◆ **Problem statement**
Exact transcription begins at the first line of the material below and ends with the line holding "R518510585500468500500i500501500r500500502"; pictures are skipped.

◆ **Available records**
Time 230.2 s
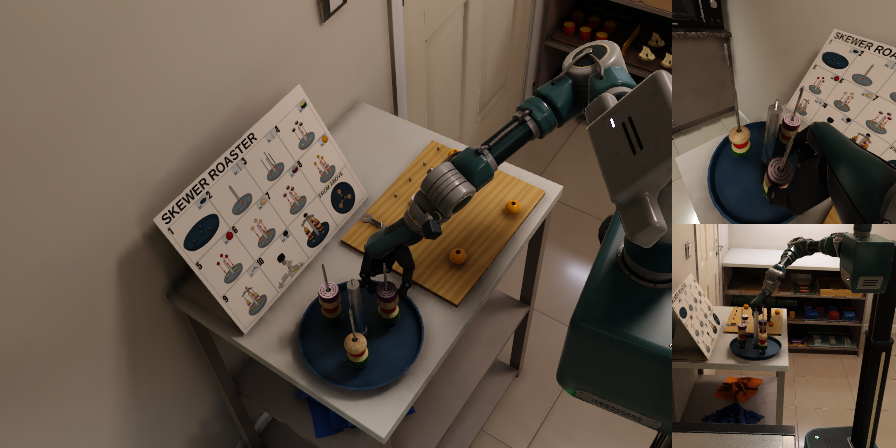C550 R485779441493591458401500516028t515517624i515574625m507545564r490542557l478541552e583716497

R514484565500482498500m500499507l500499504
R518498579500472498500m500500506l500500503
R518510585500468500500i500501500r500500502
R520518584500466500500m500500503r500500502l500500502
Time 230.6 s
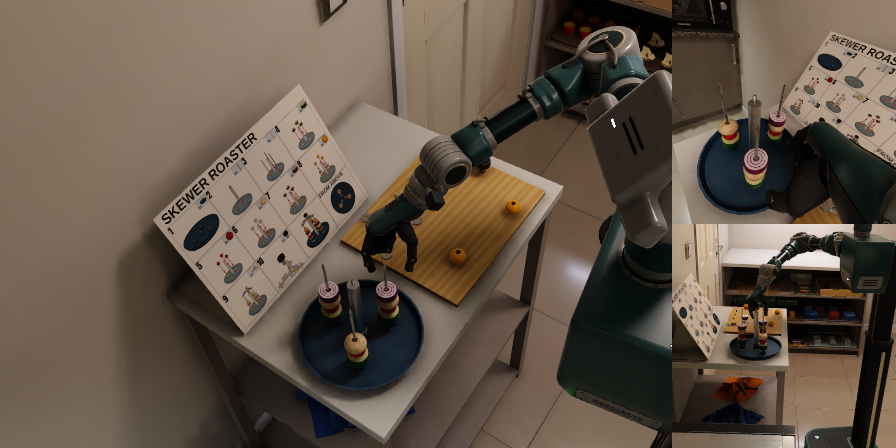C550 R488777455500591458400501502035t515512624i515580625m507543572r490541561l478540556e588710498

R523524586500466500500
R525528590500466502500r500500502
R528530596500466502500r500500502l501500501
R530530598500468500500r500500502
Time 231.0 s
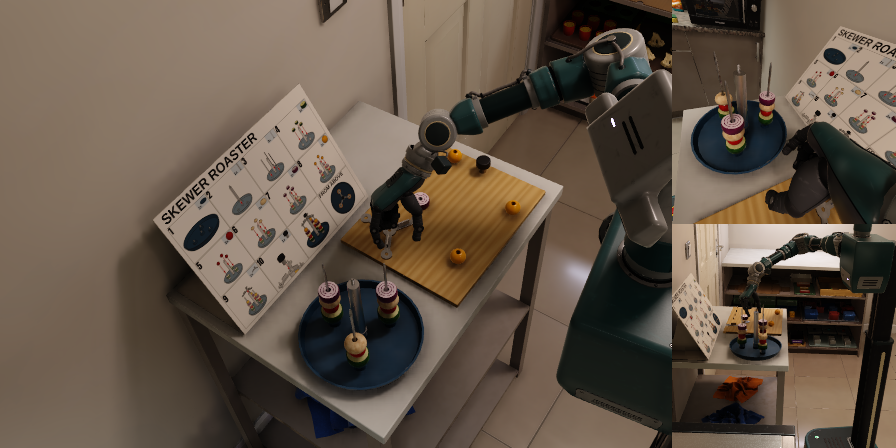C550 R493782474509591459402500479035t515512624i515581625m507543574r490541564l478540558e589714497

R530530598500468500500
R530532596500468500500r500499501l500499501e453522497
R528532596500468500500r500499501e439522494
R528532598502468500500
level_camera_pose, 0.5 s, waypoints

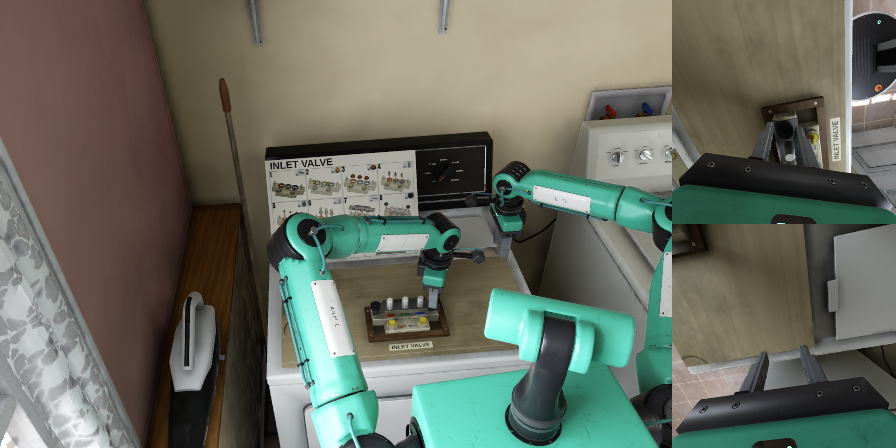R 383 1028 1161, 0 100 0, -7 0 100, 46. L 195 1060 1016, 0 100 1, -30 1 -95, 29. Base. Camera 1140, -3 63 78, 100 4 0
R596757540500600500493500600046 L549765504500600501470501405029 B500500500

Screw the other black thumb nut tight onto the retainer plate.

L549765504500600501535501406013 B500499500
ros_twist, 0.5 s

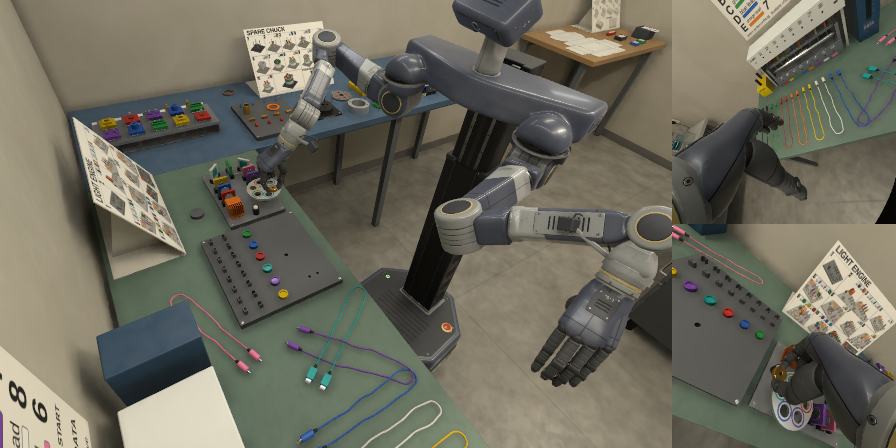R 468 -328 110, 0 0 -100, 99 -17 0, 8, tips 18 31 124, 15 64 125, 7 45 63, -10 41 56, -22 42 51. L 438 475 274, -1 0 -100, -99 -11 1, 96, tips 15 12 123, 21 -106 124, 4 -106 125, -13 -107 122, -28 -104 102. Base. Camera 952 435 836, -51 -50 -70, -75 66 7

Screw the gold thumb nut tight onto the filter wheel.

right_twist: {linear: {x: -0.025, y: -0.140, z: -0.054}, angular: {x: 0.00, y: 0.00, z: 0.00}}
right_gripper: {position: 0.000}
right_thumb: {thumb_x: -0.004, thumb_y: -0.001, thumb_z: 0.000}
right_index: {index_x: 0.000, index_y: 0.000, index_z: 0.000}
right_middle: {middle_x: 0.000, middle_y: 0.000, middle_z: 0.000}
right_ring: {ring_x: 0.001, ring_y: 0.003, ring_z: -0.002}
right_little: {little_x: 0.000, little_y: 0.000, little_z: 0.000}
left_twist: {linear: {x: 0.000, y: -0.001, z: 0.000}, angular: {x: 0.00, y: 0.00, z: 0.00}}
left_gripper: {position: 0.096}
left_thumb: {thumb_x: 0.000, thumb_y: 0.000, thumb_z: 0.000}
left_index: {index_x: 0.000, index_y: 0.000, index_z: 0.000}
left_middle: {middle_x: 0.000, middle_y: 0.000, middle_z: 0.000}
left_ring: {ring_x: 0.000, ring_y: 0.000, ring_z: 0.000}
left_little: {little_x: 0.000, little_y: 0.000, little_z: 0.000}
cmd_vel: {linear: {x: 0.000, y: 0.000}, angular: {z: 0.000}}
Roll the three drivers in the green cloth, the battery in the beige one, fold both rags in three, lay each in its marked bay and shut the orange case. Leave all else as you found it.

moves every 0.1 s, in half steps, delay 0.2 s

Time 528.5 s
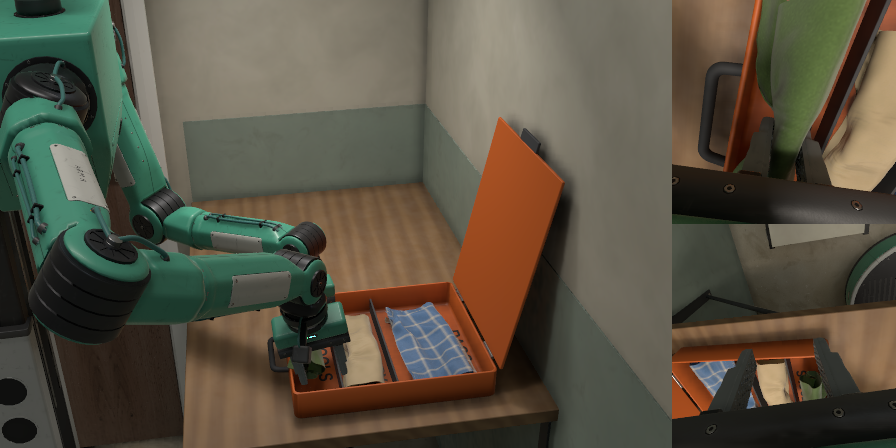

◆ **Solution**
Time 230.2 s
C550 R485779441493591458401500516028t515517624i515574625m507545564r490542557l478541552e583716497

R514484565500482498500m500499507l500499504
R518498579500472498500m500500506l500500503
R518510585500468500500i500501500r500500502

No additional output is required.